In "Performance Comparison for Low Complexity Blind Sensing Techniques in Cognitive Radio Systems" Bassem Zayen, Wael Guibène and Aawatif Hayar classify and compare different low complexity sensing strategies. Specifically, two blind sensing algorithms: the distribution analysis detector and the algebraic detector, which are compared with the energy detector as reference algorithm.
Mixing topicsEstimating the rank of the covariance matrix of a given random process is a recurrent topic in the literature. However it received limited attention in the context of Cognitive Radio systems. In "Estimating the Number of Signals Observed by Multiple Sensors" Marco Chiani and Moe Win show how the exact (non asymptotic) distribution of the eigenvalues of the empirical covariance matrix can be used to find the ML estimate of the actual eigenvalues. However, since this procedure presents a high complexity, they finally propose a rank estimator based on the usual eigenvalue estimate.
Erik Axell and Erik G. Larsson (authors of the overview previously commented) also present "Optimal and Near-Optimal Spectrum Sensing of OFDM Signals in AWGN Channels". In this work they derive the OFDM signal GLR detector for unknown noise and signal powers, which exploits the non-stationary correlation structure of the OFDM signal. Additionally they discuss the optimality of Energy Detection when the noise level is known.
In every conference focused on Cognitive Radio there are some papers on Compressed sensing. In "Compressive sampling based MVDR spectrum sensing" Ying Wang, Ashish Pandharipande and Geert Leus use the minimum variance distortionless response (MVDR) estimator to perform detection from a set of compressed measurements. As opposed to other works they derive the probability distribution of the CS MVDR spectrum estimate, which can be used to determine the detection thresholds.
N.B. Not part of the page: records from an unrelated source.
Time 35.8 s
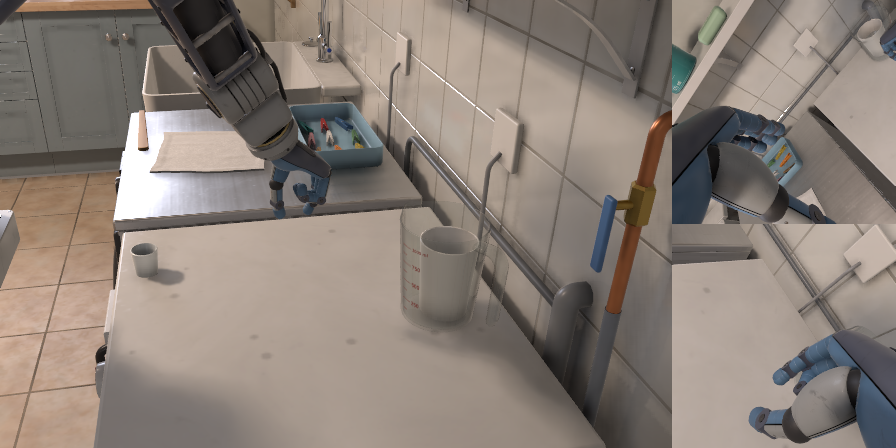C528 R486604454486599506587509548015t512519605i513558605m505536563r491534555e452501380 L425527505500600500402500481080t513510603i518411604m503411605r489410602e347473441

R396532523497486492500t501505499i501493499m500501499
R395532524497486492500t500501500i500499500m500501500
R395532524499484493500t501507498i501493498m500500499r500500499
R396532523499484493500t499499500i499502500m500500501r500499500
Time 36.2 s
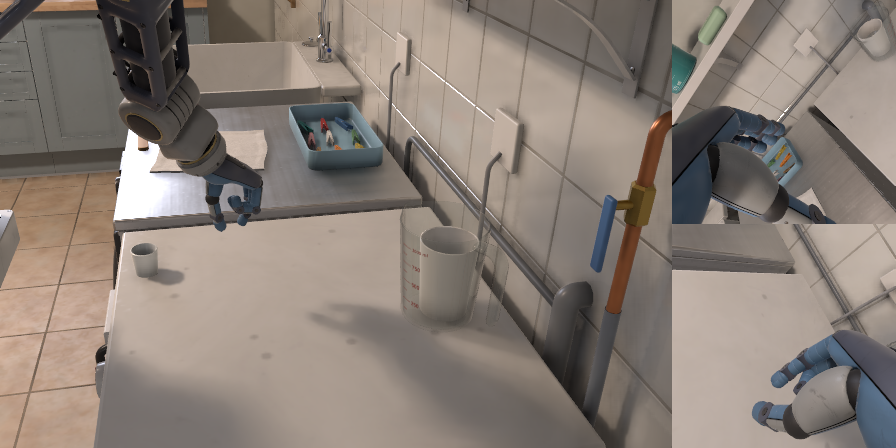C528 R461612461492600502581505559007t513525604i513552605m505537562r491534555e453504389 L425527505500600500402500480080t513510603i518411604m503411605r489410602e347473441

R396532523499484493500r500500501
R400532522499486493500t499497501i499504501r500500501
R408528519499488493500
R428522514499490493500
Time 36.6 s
Finally, Miguel López-Benítez and Ferran Casadevall explore in "On the Spectrum Occupancy Perception of Cognitive Radio Terminals in Realistic Scenarios" the perceived spectrum occupancy in different practical scenarios via empirical measurements. Nice to see that things work in practice.
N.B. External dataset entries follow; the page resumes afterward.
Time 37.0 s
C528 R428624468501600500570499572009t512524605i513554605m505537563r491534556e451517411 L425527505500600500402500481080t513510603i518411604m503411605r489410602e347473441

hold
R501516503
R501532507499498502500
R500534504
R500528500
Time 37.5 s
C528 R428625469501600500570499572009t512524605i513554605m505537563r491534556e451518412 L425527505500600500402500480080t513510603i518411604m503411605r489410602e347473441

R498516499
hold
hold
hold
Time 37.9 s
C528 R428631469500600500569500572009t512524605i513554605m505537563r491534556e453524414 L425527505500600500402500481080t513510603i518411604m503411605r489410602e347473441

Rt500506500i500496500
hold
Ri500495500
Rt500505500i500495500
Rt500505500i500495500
Cooperative Spectrum SensingTo finish with, just a list of the works presented in the session on cooperative spectrum sensing for cognitive radio networks:
- Sensor Fusion by Two-Layer Conflict Solving. Volker Lohweg, Uwe Mönks. Approach to data fusion which provides a stable conflict scenario handling, extendable to fuzzy classification.
- On Multi-Step Sensor Scheduling via Convex Optimization. Marco Huber. Two efficient multi-step sensor scheduling approaches are proposed in this paper for optimization over long time horizons.
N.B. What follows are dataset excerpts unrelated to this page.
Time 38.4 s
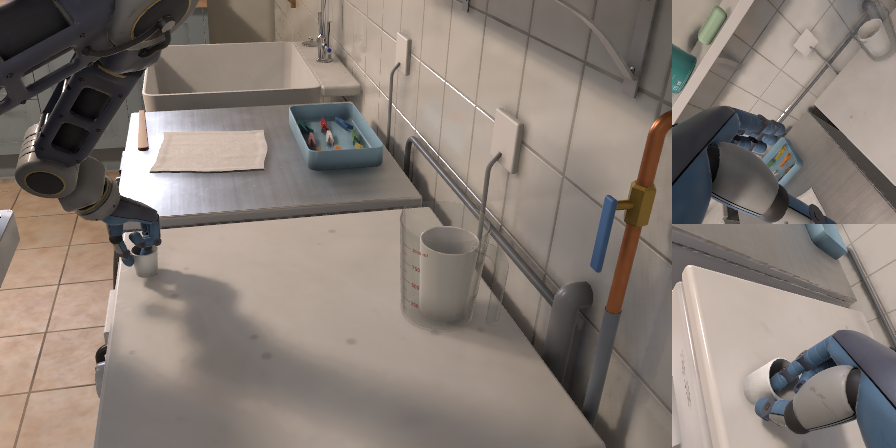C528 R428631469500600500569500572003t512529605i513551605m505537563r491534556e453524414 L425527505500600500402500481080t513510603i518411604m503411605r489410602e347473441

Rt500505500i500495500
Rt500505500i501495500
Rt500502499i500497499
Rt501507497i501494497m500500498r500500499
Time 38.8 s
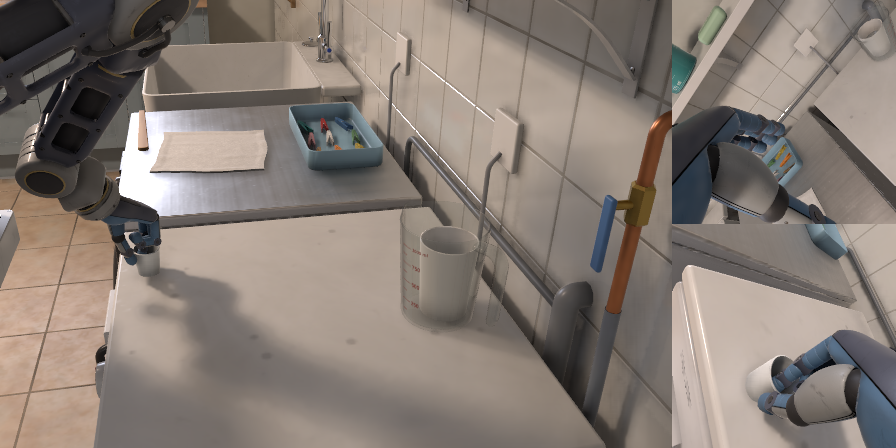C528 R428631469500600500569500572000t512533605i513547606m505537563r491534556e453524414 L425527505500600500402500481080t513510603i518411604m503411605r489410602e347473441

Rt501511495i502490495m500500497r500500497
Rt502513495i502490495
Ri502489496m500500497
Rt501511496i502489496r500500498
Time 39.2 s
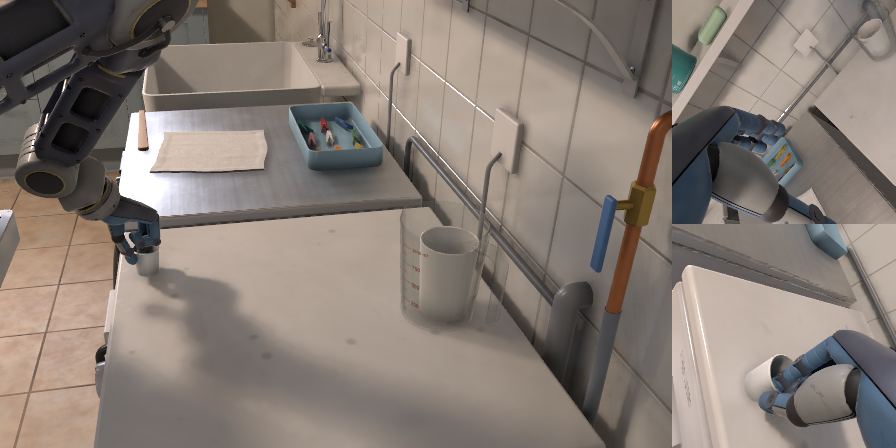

- Bayesian Joint Recovery of Correlated Signals in Distributed Compressed Sensing. Pablo Viñuelas-Peris and Antonio Artés-Rodríguez. Distributed Compressed Sensing (DCS) of sparsely correlated signals.
- A Robust Approach for Optimization of The Measurement Matrix in Compressed Sensing Vahid Abolghasemi, Delaram Jarchi and Saeid Sanei. Optimized matrices can improve the quality of reconstruction and satisfy the conditions for efficient sampling.
- A novel adaptive algorithm for diffusion networks using projections onto hyperslabs. Symeon Chouvardas, Konstantinos Slavakis and Sergios Theodoridis. A new diffusion based algorithm to implement cooperation among neighboring nodes and the corresponding analysis.
- Node Localization and Tracking Using Distance and Acceleration Measurements. Benjamin R. Hamilton, Xiaoli Ma, Robert John Baxley and Brett Walkenhorst. Algorithm to combine acceleration measurements with RSS readings to achieve accurate localization of a distributed sensor network.
While the CIP is just a small workshop compared to the main conferences on signal processing, we have seen that the CIP 2010 proceedings include very trendy papers.